My husband won’t sing in front of me. He’s taking voice lessons with a great teacher (Tyler Kofoed, if you’re interested), and he says he’s getting better, but he won’t sing for me. Part of it is intimidation, because I’ve been taking lessons and just singing a lot longer, but part of it is massive insecurity and not wanting to reveal that he’s not great at something. I didn’t realize it was actually a thing until he nearly had a panic attack after he almost got up the nerve to let me warm him up the other day.
He calls me brave. It’s not a word I generally claim, because I think I would back down from a physical altercation, and I’m not sure I would rush into a burning building to save cats. But in some ways, I am brave. I ignore the part of my ego that cares what other people think, and when I want to do something, I just don’t give a damn about other people.
Take climbing. It had been over ten years since I last went climbing (indoors, but still). Ten years and, oh, 50–60 pounds. My harness didn’t really fit anymore. Did you know that shoes feel tighter when you’ve gained that much weight? But I decided to go climbing at a gym here with a friend. We started with bouldering (stupid idea, but I didn’t have a harness that fit), and I fell off the wall. Many times. At one point, I fell on my way walking to the wall. Yeah. I shut down the part of me that said I was too big and clumsy and weak and lazy and all manner of bad things, and I made some progress. And then a little more the next time. And when I finally got a harness that fit, I got a little ways up a wall a few times. And then more. And now, I’m still not very good, and not very strong, but I’m getting better each time, and no one has even tried to say that I’m too big to climb, or anything negative at all.
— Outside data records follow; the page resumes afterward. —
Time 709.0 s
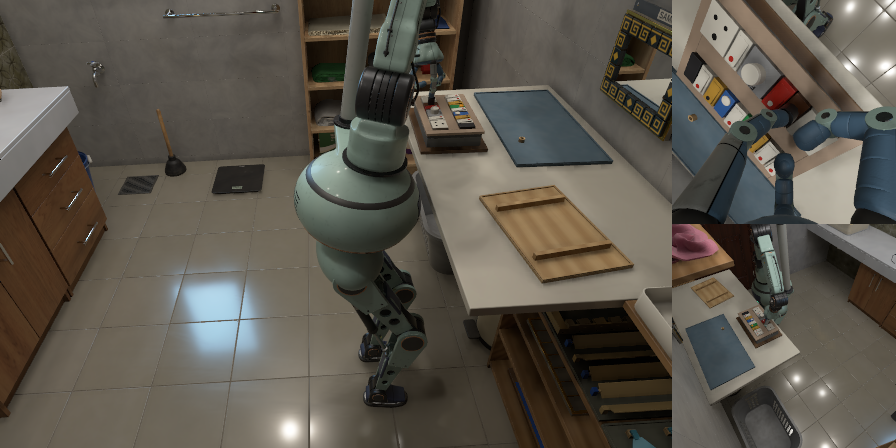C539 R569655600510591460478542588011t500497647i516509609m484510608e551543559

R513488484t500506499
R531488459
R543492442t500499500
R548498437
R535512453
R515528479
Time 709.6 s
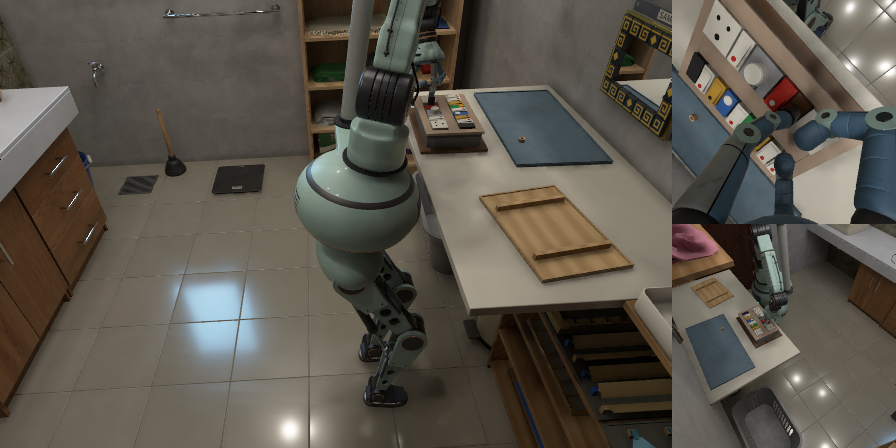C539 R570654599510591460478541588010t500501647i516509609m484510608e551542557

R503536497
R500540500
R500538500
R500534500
I’m really insecure about most everything. I know I’m smart, but I’m not doing big, important things with it. I know I’m a good musician, but I’m not in top-notch ensembles. I know I’m kind and funny, but I’m sometimes unsatisfied with my friendships. I could create a very long list of the things that I am insecure about, but you get the idea. My pride and my bravery and very closely related to my insecurity. It comes from deciding that my life would be better for having tried something, or for letting something go, than to stick with the old ways of doing things. And once I decide that, the external naysayers get the same treatment as the internal naysayers: I ignore them, or, at least, try to ignore them.